3 milliards de personnes connectées dans le monde entier. 3,3 milliards de requêtes par jour sur Google. En moyenne, les internautes passent quotidiennement plus de 7 heures sur le web (dont 2,7 heures sur smartphone ou tablette). Le web est une gigantesque toile qui vous permet aussi de tisser des liens avec vos clients. Nos principaux conseils pour vous démarquer et augmenter vos ventes grâce au web.

1. Définissez votre positionnement en ligne

Pour survivre dans la jungle du web, il faut se démarquer : en France, il existera plus de 200 000 sites e-commerce d’ici la fin d’année 2016. Et cela concerne aussi les entreprises qui ne vendent pas leurs produits en ligne. Que vous soyez un acteur majeur de l’énergie ou une petite boutique indépendante de vêtements, vous avez besoin d’un site web pour raconter votre histoire, vos valeurs (responsabilité sociétale et environnementale), montrer les plus beaux clichés de vos infrastructures ou de vos produits, etc.

Alors comment tirer votre épingle du jeu? Commencez par repérer vos concurrents et analyser leurs pratiques commerciales. Faites un tour sur leur site web pour savoir ce qu’ils vendent, comment, à qui et à quel prix ; s’ils offrent la possibilité de chatter ou d’être rappeler immédiatement avec un conseiller ; s’ils proposent une plateforme e-commerce pour acheter en ligne. Repérez aussi leurs stratégies marketing et publicitaire : sont-ils bien référencés sur Google ? Où placent-ils leurs bannières ? Ont-ils une page Facebook ou Instagram ? Envoient-ils des e-mailings personnalisés à leurs clients ? 

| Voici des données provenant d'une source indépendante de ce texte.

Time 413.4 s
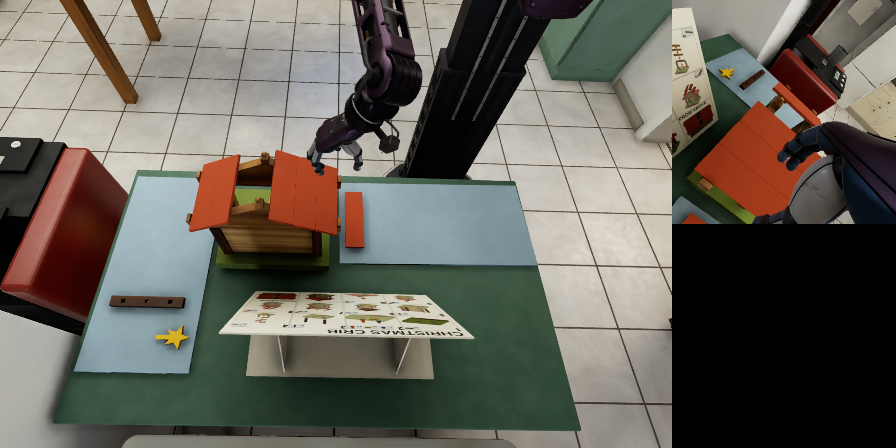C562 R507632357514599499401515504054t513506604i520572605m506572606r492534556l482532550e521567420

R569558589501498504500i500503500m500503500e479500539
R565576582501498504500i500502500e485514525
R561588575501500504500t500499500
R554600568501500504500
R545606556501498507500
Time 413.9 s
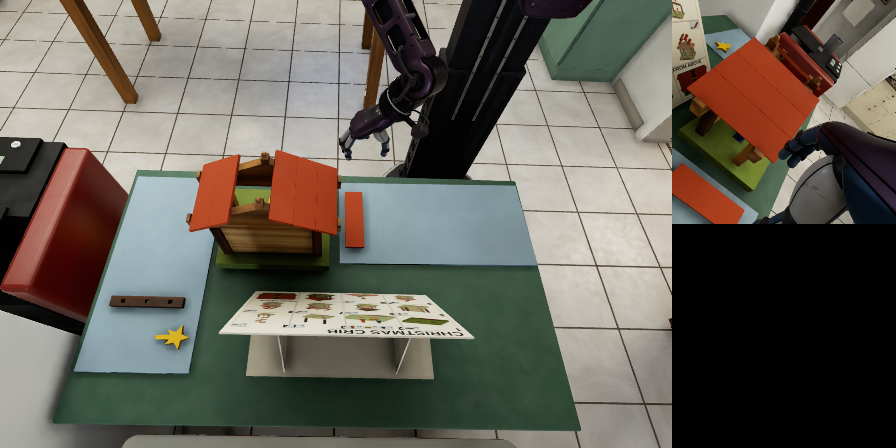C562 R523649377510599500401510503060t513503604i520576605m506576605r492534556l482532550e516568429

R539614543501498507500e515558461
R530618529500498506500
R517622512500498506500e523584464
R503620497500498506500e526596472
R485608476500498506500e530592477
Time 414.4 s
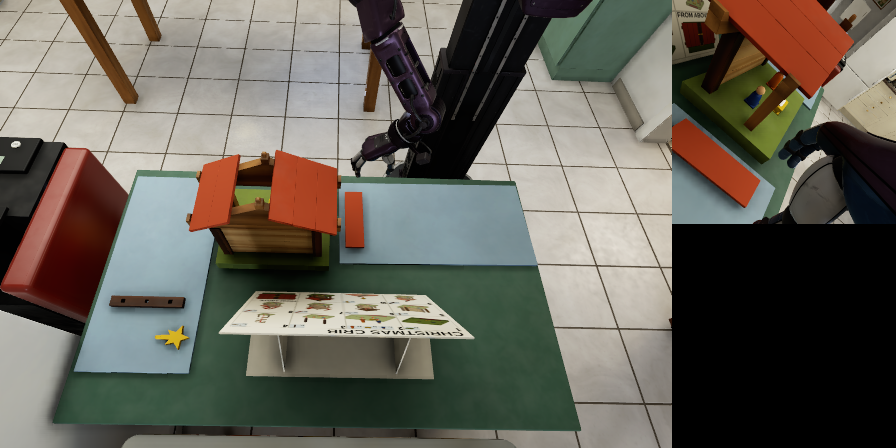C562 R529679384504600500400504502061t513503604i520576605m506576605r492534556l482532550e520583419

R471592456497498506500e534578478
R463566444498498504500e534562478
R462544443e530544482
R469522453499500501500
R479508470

Couplez ce benchmark à des études de marché et de comportement de vos cibles. Si vous vous adressez à des jeunes, sachez qu’ils passent désormais beaucoup plus de temps sur leur smartphone que sur leur PC. Avez-vous pensé à développer un site ou une application mobiles ? Envisagez-vous d’étendre votre territoire aux réseaux sociaux ou un blog spécialisé ? Bref, toutes ces analyses vous permettront de vous différencier par rapport à vos concurrents, en proposant une offre variée et de qualité, des contenus attractifs (conseils, reportages, vidéos), des offres promotionnelles… et aussi, pourquoi pas, en créant un écosystème digital plus large autour de votre site pour étendre votre reach et générer du trafic.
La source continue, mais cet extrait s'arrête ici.